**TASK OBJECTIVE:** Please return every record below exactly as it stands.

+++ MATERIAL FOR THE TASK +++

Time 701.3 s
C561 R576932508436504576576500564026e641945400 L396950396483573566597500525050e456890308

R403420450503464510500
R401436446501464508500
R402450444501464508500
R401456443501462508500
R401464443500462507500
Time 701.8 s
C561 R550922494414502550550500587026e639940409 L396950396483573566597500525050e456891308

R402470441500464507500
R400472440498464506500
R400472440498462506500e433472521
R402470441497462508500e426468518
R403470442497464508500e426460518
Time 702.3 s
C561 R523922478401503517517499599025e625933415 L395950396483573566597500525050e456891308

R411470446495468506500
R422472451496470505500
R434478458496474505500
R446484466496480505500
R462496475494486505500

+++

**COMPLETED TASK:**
Time 701.3 s
C561 R576932508436504576576500564026e641945400 L396950396483573566597500525050e456890308

R403420450503464510500
R401436446501464508500
R402450444501464508500
R401456443501462508500
R401464443500462507500
Time 701.8 s
C561 R550922494414502550550500587026e639940409 L396950396483573566597500525050e456891308

R402470441500464507500
R400472440498464506500
R400472440498462506500e433472521
R402470441497462508500e426468518
R403470442497464508500e426460518
Time 702.3 s
C561 R523922478401503517517499599025e625933415 L395950396483573566597500525050e456891308

R411470446495468506500
R422472451496470505500
R434478458496474505500
R446484466496480505500
R462496475494486505500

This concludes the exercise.